Cash Performance in 30 Years
So, let’s say you had $10k available 30 years ago.
Keeping them in your bank account would mean that today you’d have $10k. Great job on not losing them. Here’s a chart to visualize the performance of your portfolio over the years:
No surprises there.
However, the value of the piece of paper we call a bill is not absolute. It’s determined by what it can actually buy.
And whatever meant $10k 30 years ago doesn’t mean $10k today. In other words: the purchasing power of $10k is much lower today than it was 30 years ago. To put it into perspective by going a few decades back, an average house in the US costed around $17k in 1963.
In what we learned to call “a healthy economy”, the inflation rate is 2-3% per year. I’ll use 2% as a less extreme example:
Not cool. And the red line is not a coincidence.
But you don’t have to trust a guy producing simple charts in Excel. Go to any inflation calculator, enter the years of interests and see what actually happens with the value of the money.

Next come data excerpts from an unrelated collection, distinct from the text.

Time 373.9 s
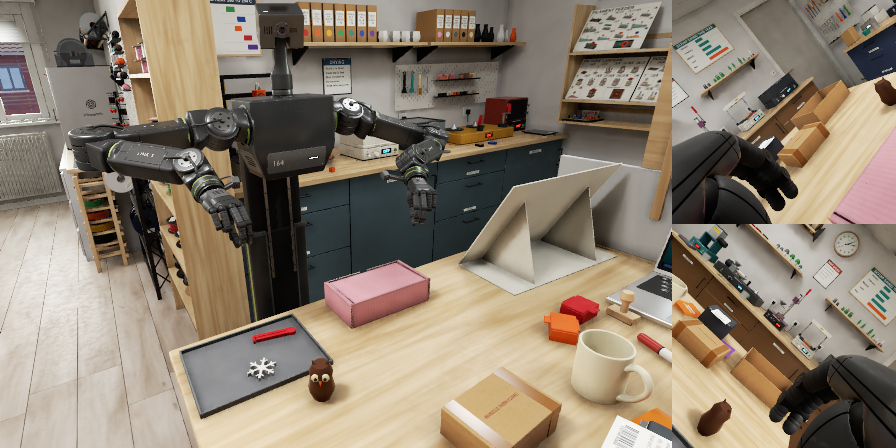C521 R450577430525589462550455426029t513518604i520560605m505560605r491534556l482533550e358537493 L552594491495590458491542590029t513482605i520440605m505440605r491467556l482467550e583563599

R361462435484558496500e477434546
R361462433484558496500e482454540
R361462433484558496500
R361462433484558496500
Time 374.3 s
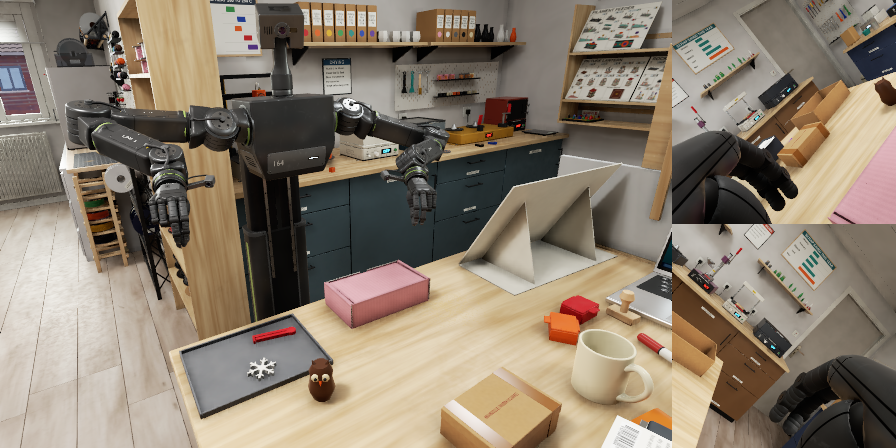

I used The Inflation Calculator at westegg.com, and this is the result I got for a 30 year period:
What cost $10000 in 1988 would cost $21427.27 in 2018.

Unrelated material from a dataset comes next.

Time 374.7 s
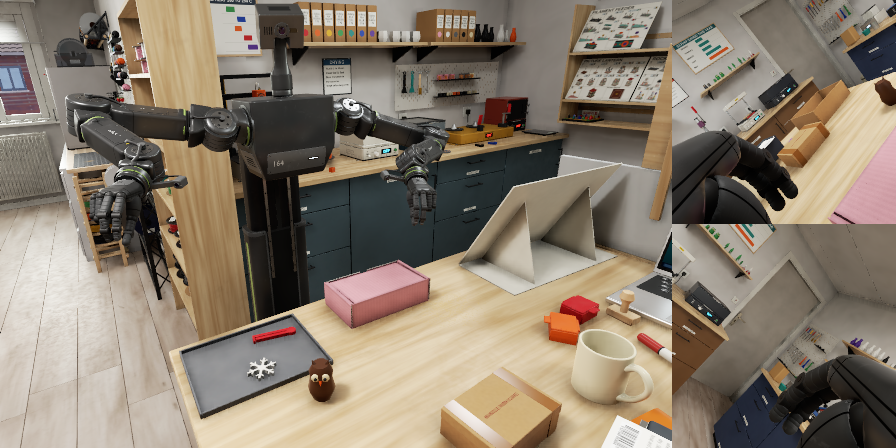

Also, if you were to buy exactly the same products in 2018 and 1988,
they would cost you $10000 and $4568.32 respectively.
Seems like I was actually quite optimistic with my Excel charts.
Long story short: keeping your wealth in cash will reduce your purchasing power because of inflation.
Now okay, n00bs can “hedge” against inflation by using their bank’s savings account. Thirty years ago it might’ve made sense, but the rates offered nowadays hardly match the devaluation of the currency. Nevertheless, I’ll just assume that somehow you beat inflation and conserved the purchasing power of your money. So I’ll use $10k for the cash, although that amount can buy less than half of what it could 30 years ago.
Stock Market Performance in 30 Years
For this example, we will use the S&P 500 index as a benchmark and will assume a lump-sum of $10k for 30 years.
Vanguard introduced the first fund to track the S&P 500 in 1976, so individual investors had the option to “buy the market” conveniently.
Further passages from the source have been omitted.